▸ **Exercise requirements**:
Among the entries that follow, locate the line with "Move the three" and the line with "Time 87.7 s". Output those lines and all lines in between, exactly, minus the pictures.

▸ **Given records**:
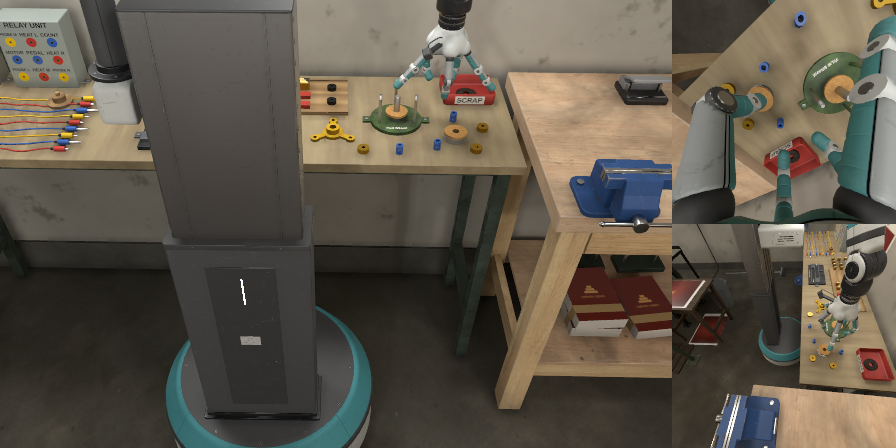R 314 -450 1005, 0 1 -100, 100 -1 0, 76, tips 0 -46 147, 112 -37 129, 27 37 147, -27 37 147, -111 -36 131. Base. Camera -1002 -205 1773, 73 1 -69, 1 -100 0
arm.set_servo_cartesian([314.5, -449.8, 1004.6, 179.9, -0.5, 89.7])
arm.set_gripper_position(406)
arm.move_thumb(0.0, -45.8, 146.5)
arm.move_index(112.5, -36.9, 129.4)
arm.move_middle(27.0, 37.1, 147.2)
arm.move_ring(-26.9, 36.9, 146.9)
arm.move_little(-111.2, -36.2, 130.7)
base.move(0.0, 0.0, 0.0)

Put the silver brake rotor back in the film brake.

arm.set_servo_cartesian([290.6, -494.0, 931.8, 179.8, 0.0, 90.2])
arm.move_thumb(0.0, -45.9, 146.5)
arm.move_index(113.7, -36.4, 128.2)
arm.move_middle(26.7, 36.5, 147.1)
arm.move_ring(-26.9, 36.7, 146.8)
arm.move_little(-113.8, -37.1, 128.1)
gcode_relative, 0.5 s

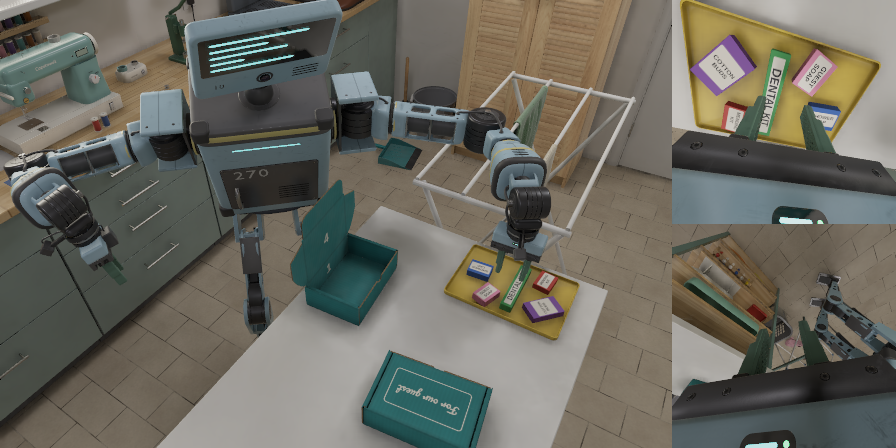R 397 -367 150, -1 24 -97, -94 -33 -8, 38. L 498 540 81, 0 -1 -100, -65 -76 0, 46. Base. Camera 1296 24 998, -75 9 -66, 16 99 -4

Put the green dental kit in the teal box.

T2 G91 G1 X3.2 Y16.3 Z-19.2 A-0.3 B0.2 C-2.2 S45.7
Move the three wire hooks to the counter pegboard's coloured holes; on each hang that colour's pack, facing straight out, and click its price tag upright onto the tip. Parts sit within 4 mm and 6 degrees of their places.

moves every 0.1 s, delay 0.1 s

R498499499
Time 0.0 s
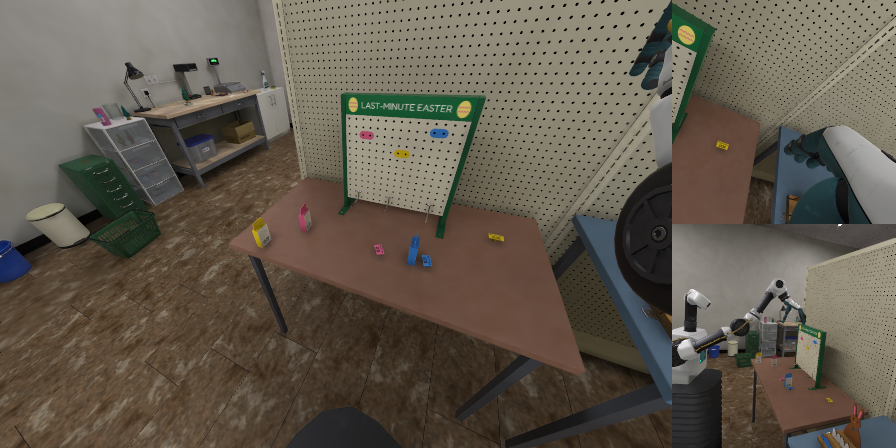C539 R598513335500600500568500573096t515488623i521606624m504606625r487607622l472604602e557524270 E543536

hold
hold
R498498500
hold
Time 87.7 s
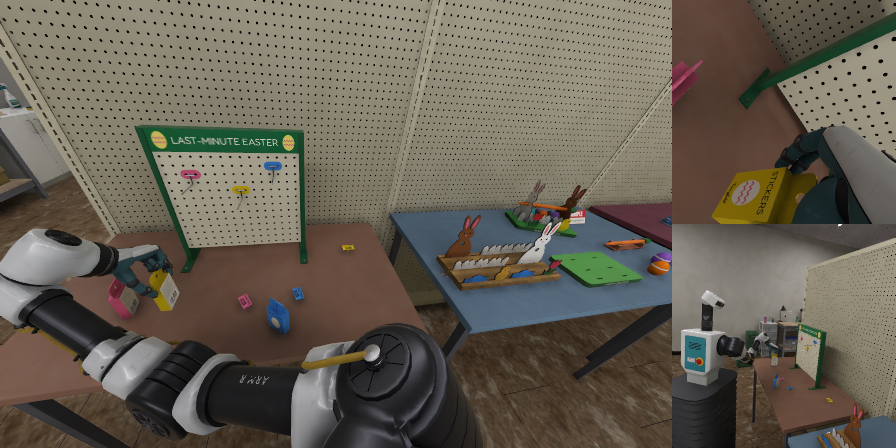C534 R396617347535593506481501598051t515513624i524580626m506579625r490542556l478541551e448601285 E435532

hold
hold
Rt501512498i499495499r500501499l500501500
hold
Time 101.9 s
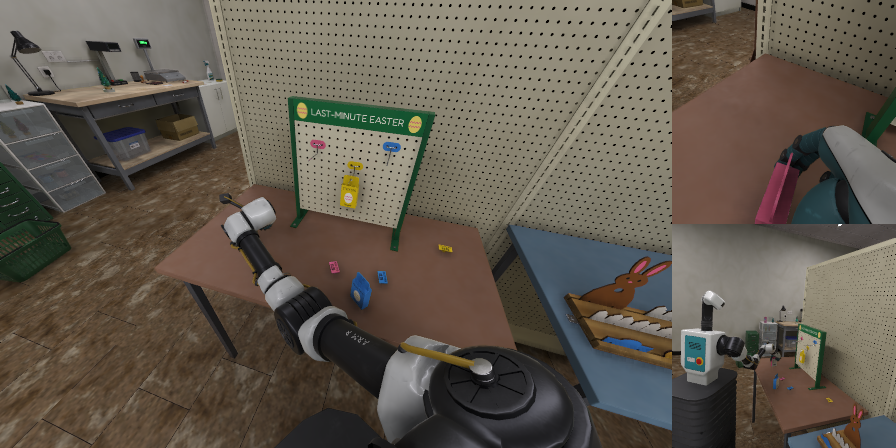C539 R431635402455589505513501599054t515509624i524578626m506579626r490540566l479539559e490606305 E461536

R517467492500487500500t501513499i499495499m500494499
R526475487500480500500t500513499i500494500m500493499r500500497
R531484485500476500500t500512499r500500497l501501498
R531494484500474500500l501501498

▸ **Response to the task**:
Move the three wire hooks to the counter pegboard's coloured holes; on each hang that colour's pack, facing straight out, and click its price tag upright onto the tip. Parts sit within 4 mm and 6 degrees of their places.

moves every 0.1 s, delay 0.1 s

R498499499
Time 0.0 s
C539 R598513335500600500568500573096t515488623i521606624m504606625r487607622l472604602e557524270 E543536

hold
hold
R498498500
hold
Time 87.7 s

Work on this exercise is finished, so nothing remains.